1. The utility model provides a cut-out press, includes drift (3), its characterized in that: the punch (3) can move on the first mounting substrate (1) in a lifting manner, a punching position (11) for the punch (3) to pass through is formed in the first mounting substrate (1), an elastic piece (2) is arranged between the punch (3) and the first mounting substrate (1), and a guide block (4) is detachably arranged at the top of the punch (3);

the device further comprises a boosting piece (6), wherein the boosting piece (6) is arranged opposite to the guide block (4), and when the boosting piece (6) translates, a vertical downward acting force is applied to the guide block (4).

2. The punching die according to claim 1, characterized in that:

a first inclined surface (41) is arranged on the guide block (4), a second inclined surface (621) is arranged on the boosting piece (6), and the second inclined surface (621) is opposite to the first inclined surface (41);

when the booster (6) translates, the second ramp (621) presses against the first ramp (41) and exerts a vertically downward force on the guide block (4).

3. The punching die according to claim 2, characterized in that:

the novel power assisting device is characterized by further comprising a second mounting substrate (5), wherein the second mounting substrate (5) is oppositely arranged above the first mounting substrate (1), the punch (3) is arranged between the first mounting substrate (1) and the second mounting substrate (5), and a mounting position (51) for mounting the assisting piece (6) is arranged on the first mounting substrate (1).

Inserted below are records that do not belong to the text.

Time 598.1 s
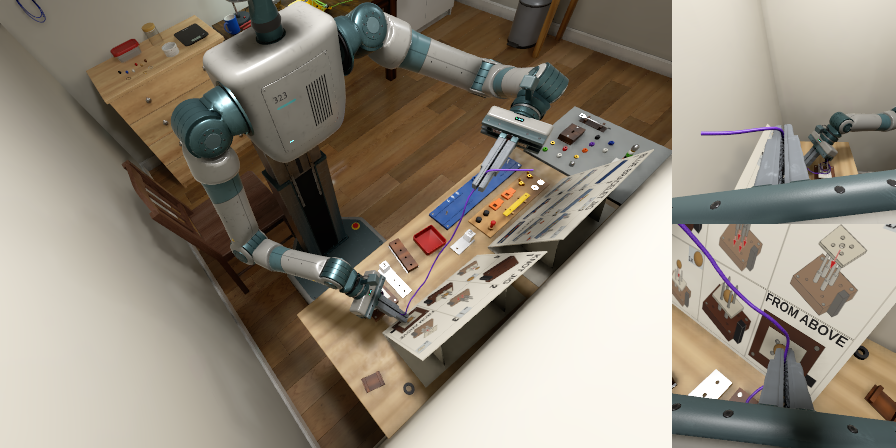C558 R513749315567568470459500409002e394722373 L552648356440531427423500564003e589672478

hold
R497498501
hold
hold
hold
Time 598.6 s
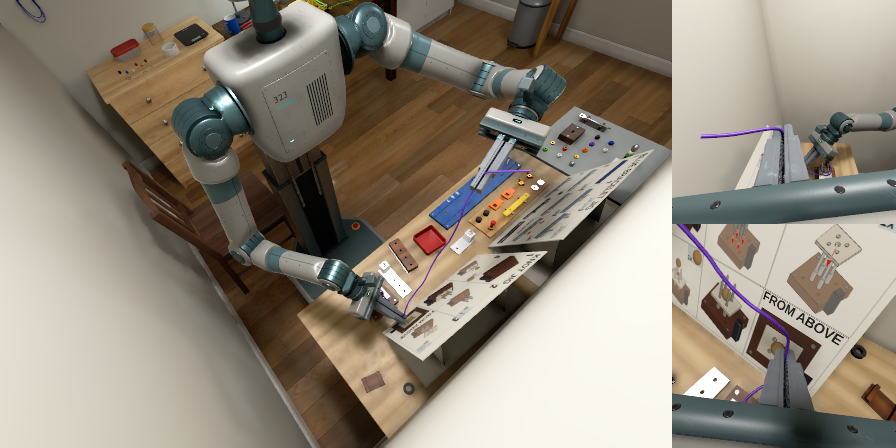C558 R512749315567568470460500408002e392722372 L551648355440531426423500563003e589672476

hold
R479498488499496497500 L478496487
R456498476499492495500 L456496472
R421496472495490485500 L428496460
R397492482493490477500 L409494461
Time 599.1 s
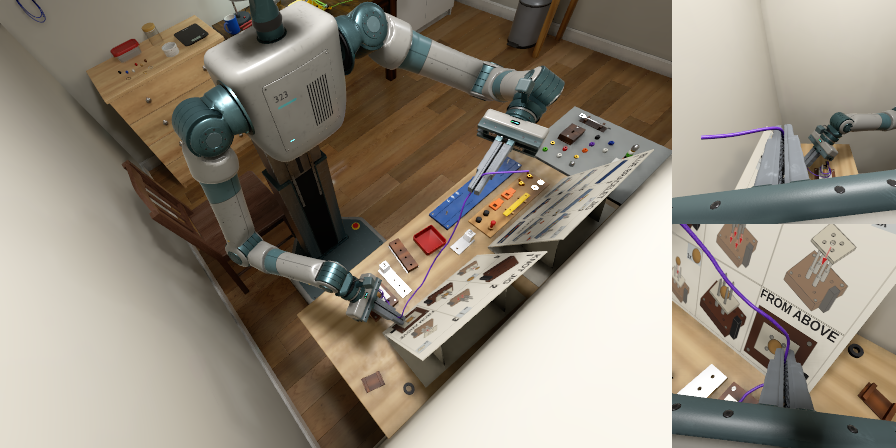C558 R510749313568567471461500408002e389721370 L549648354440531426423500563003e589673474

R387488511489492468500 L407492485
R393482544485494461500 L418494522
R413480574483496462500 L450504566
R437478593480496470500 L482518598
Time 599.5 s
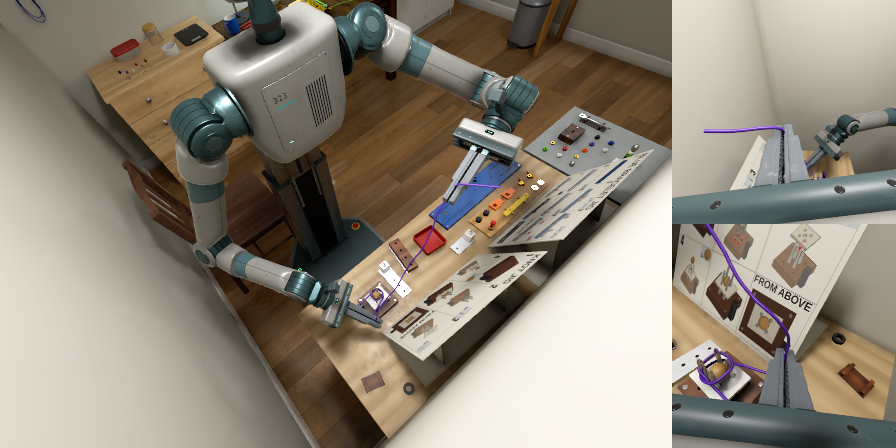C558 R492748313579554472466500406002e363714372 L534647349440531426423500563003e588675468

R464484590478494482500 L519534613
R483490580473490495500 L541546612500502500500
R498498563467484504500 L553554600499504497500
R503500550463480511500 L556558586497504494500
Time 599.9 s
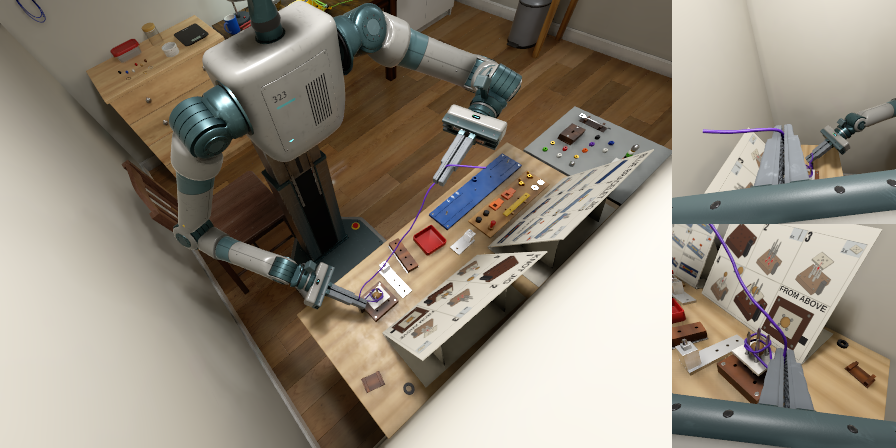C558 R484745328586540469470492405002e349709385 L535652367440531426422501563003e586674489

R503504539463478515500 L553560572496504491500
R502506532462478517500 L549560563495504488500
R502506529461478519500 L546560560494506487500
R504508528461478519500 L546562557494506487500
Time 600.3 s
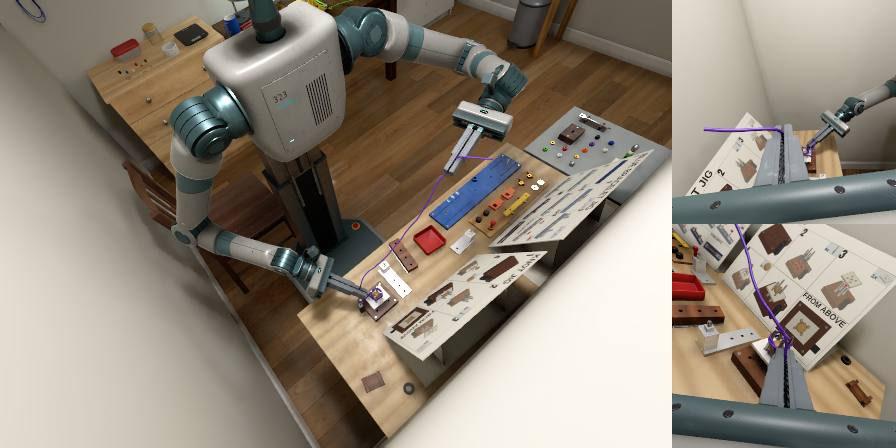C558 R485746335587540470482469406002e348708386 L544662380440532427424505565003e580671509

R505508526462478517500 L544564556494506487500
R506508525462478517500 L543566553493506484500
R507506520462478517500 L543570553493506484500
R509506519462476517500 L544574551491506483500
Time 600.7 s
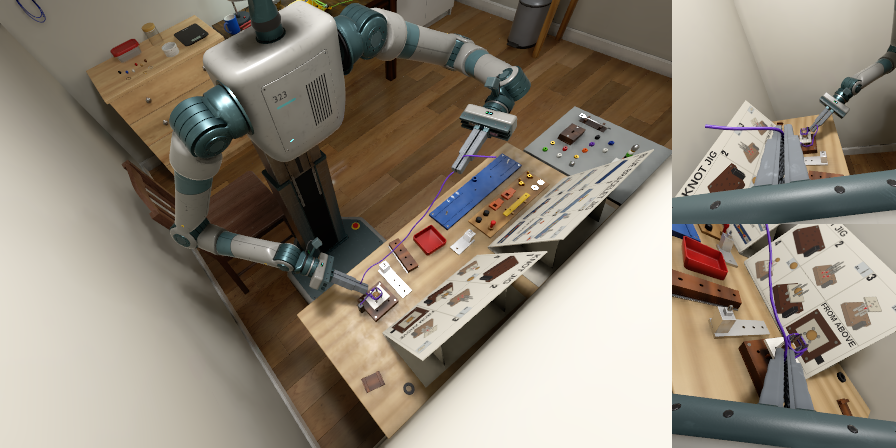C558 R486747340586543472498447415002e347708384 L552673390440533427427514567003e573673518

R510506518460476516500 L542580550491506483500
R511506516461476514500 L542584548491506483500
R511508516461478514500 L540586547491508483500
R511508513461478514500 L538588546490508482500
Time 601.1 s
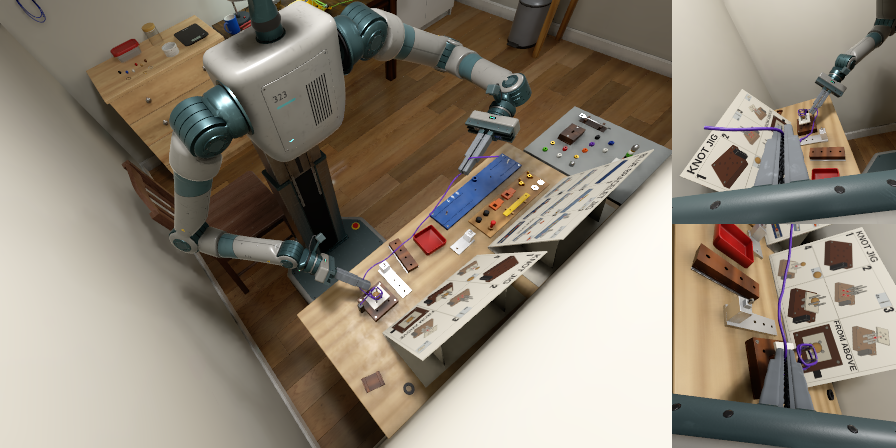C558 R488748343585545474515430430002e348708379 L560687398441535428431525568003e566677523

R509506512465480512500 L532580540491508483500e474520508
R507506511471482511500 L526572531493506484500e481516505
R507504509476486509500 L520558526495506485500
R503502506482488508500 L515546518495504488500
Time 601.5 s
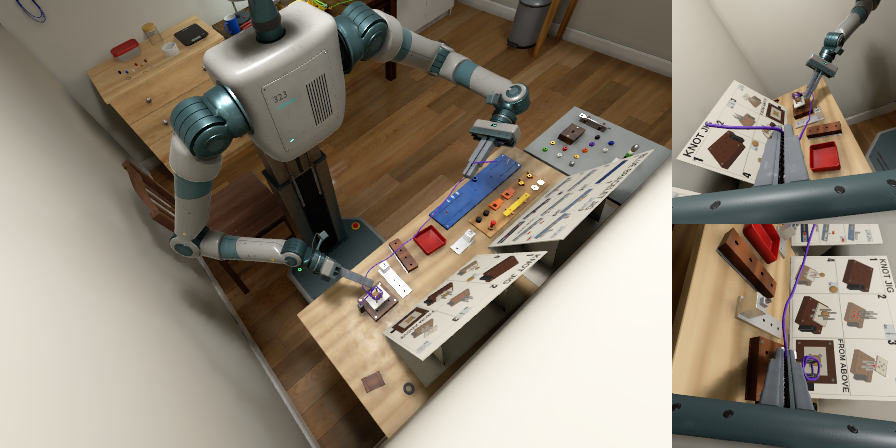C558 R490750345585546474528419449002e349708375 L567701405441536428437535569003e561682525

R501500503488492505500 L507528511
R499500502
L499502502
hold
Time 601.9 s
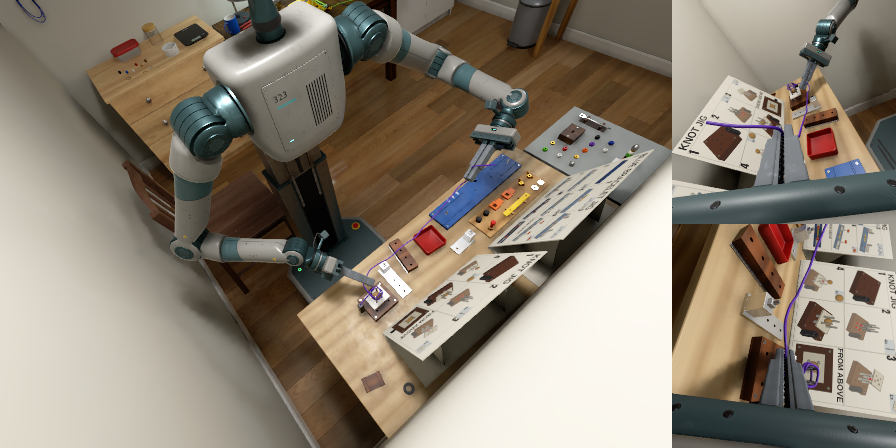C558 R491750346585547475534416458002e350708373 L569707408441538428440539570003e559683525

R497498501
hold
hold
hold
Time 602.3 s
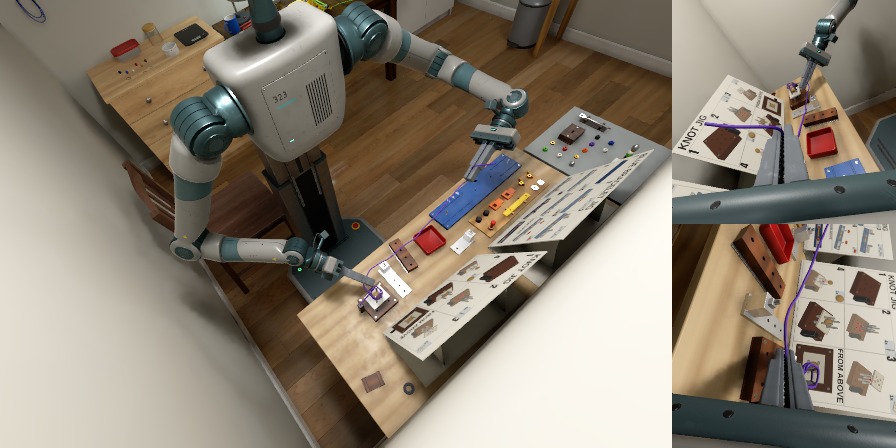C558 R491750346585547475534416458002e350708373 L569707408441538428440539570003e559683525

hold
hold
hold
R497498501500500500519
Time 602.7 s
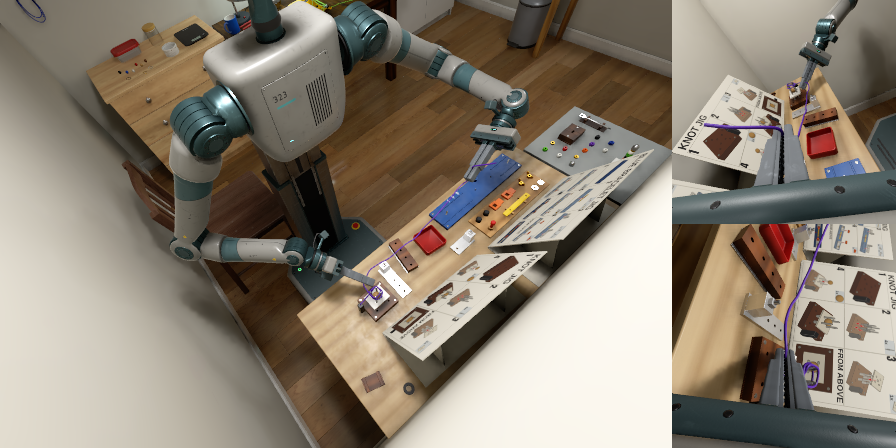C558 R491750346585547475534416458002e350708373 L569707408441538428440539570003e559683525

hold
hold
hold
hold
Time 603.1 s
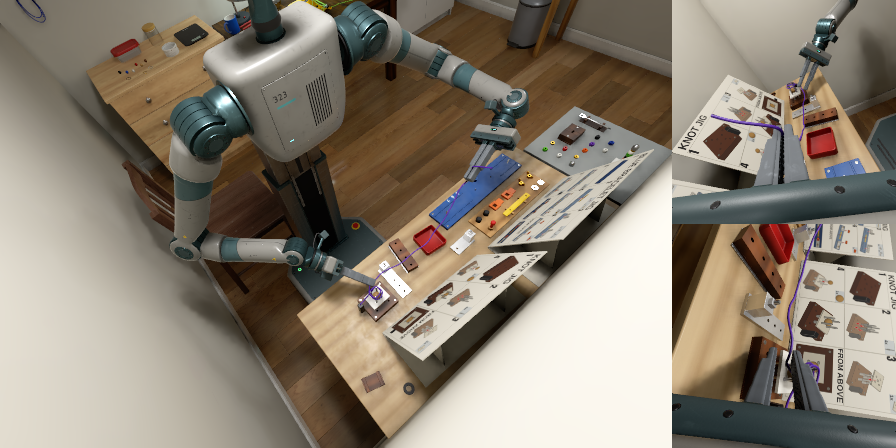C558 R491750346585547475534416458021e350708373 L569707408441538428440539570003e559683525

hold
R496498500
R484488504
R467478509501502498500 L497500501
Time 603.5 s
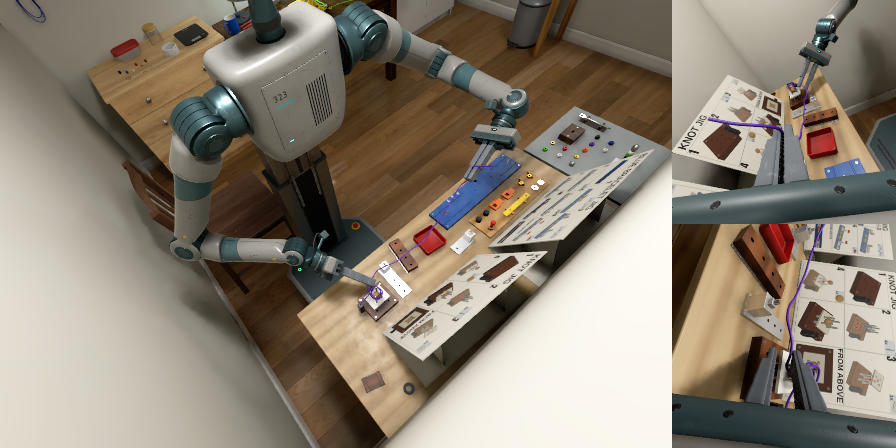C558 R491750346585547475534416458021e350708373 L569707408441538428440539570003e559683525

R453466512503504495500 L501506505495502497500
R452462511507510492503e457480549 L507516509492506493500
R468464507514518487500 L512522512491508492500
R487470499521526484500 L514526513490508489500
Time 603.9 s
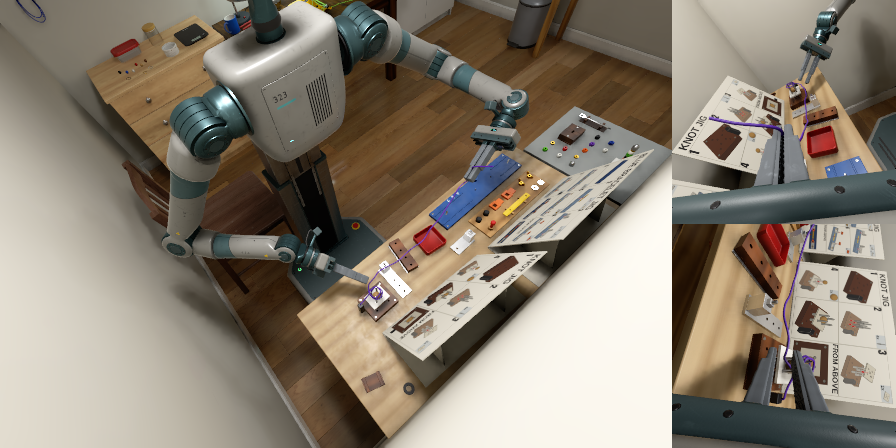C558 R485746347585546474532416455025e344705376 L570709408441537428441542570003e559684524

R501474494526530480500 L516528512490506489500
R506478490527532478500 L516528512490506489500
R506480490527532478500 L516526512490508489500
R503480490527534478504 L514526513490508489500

4. A punching die according to claim 3, characterized in that:

the boosting piece (6) comprises a boosting slide block (62) and a drawing rod (61), wherein the boosting slide block (62) and the drawing rod (61) are arranged in the installation position (51), and the length directions of the boosting slide block (62) and the drawing rod (61) are the same as the length direction of the installation position (51); the pulling rod (61) is arranged on one side of the boosting slide block (62), and the second inclined surface (621) is arranged on the boosting slide block (62);

the pull rod (61) is provided with a convex tooth (611), the boosting slide block (62) is provided with a groove (622) matched with the convex tooth (611), and when the pull rod (61) moves along the length direction of the installation position (51), the convex tooth (611) is embedded into the groove (622) or separated from the groove (622);

when the convex teeth (611) are disengaged from the grooves (622), the boosting slide (62) is pressed so that the boosting slide (62) translates along the width direction of the mounting position (51).

5. The punching die according to claim 4, characterized in that:

the convex teeth (611) are arranged on the side wall of the drawing rod (61), and an included angle alpha is formed between the axis of the convex teeth (611) and the side wall of the drawing rod (61), wherein alpha is more than or equal to 30 degrees and less than or equal to 45 degrees.

6. The punching die according to any one of claims 2 to 5, characterized in that:

the first inclined surface (41) and the lower surface of the guide block (4) form an included angle beta, and beta is more than or equal to 45 degrees and less than or equal to 50 degrees.

7. The punching die according to any one of claims 3 to 5, characterized in that:

the second mounting substrate (5) is provided with a limiting surface (52), and the limiting surface (52) is positioned at the edge of the mounting position (51) and is matched with the first inclined surface (41).

8. The punching die according to any one of claims 1 to 5, characterized in that:

the two elastic pieces (2) are arranged, the two elastic pieces (2) are oppositely arranged at the edges opposite to the punching positions (11), and the elastic pieces (2) are used for resetting the punch (3) when the punch (3) is pressed down to punch.

9. A punching device comprising a main body, characterized in that: the punching die according to any one of claims 1 to 8 is mounted on the main body.